Land Grant Scandal | Wisconsin Historical Society

Historical Essay

Land Grant Scandal

Land Grant Scandal | Wisconsin Historical Society
Dictionary of Wisconsin History.

 

During the administration of Governor Bashford in 1857 there were rumors of corruption among the legislators touching the disposing of a certain railway land grant. Governor Randall's first message to the legislature of 1858 referred to the rumors and recommended the appointment of an investigating committee. On May 13 following the committee thus appointed made a voluminous report implicating 13 state senators, 59 members of the assembly, also the state bank comptroller, the lieutenant governor, the private secretary of the governor, three officers of the assembly, 23 persons engaged in lobbying, and a justice of the supreme court.
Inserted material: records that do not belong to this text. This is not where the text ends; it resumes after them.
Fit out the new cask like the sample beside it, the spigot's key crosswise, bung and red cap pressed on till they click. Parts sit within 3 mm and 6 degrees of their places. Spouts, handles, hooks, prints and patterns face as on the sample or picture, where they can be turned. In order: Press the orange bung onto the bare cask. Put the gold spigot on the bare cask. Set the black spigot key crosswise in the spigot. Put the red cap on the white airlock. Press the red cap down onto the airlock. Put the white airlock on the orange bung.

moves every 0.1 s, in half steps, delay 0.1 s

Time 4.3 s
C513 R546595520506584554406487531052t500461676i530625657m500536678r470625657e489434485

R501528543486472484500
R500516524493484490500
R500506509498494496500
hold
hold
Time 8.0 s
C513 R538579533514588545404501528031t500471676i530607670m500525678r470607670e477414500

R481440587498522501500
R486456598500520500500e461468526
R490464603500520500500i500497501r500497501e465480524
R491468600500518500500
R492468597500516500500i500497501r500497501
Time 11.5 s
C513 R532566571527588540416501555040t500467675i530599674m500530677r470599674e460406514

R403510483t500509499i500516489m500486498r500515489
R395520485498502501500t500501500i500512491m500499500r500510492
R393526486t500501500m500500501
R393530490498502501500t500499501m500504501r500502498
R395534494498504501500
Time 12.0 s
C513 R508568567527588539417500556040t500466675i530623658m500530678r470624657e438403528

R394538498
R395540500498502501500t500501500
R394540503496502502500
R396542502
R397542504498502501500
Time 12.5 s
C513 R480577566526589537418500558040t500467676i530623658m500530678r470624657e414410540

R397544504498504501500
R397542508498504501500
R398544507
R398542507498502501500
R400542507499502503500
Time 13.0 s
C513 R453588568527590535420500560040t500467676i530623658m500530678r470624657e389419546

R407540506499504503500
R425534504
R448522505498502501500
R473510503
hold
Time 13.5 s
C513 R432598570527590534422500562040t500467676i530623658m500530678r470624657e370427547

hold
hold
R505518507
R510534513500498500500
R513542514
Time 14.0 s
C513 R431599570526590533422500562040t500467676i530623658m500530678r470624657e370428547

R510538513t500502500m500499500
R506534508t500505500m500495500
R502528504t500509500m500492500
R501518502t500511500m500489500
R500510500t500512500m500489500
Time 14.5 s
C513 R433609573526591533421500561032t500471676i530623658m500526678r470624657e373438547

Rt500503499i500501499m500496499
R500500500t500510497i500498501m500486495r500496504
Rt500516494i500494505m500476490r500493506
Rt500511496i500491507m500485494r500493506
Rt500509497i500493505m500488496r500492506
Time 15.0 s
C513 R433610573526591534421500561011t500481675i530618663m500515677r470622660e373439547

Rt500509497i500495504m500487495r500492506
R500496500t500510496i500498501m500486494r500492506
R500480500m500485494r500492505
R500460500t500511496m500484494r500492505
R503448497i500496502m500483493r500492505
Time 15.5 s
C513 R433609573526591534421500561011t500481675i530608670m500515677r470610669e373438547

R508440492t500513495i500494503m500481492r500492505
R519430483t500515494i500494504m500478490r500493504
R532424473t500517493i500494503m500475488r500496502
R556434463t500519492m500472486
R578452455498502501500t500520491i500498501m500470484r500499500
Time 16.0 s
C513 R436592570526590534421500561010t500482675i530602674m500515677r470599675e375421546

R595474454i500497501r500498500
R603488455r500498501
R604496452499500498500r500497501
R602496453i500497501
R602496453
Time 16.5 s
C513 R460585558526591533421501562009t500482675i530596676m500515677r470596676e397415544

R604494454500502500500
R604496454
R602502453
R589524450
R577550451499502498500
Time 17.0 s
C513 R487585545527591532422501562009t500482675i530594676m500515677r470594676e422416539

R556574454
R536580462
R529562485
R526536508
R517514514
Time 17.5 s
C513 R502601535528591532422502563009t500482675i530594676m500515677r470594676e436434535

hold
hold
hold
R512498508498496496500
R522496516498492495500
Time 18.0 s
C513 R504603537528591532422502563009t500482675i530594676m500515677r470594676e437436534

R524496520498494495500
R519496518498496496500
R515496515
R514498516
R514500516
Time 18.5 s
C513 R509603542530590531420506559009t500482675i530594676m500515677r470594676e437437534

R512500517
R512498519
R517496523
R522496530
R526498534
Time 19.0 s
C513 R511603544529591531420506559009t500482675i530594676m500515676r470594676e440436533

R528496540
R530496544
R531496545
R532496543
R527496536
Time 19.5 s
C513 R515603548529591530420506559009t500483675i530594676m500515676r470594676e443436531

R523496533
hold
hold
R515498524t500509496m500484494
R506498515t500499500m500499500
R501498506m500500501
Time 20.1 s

The governor himself did not escape. In 1859 ex-Gov. Bashford, then out of the state, sent a communication to the legislature asking an investigation to clear up the rumors about himself. A committee was appointed and it found that Bashford had received without payment 50 bonds from the interested railway company, after the land grant had been disposed of, but without having had any agreement or understanding with the company. The committee criticised Bashford for accepting such gratuity but exonerated him from the charge of having been influenced in his action toward the bill by the gratuity which came to him unsought. The land grants involved were made by congress in 1856, one for building a line from Madison to Columbus via Portage and the St. Croix river to Bayfield, the other for a line from Fond du Lac to some point on the Michigan line.

Wisconsin: comprising sketches of counties, towns, events, institutions, and persons, arranged in cyclopedic form, ed. by Ex-Gov. Geo. W. Peck (Madison, Wis., Western Historical Association, 1906).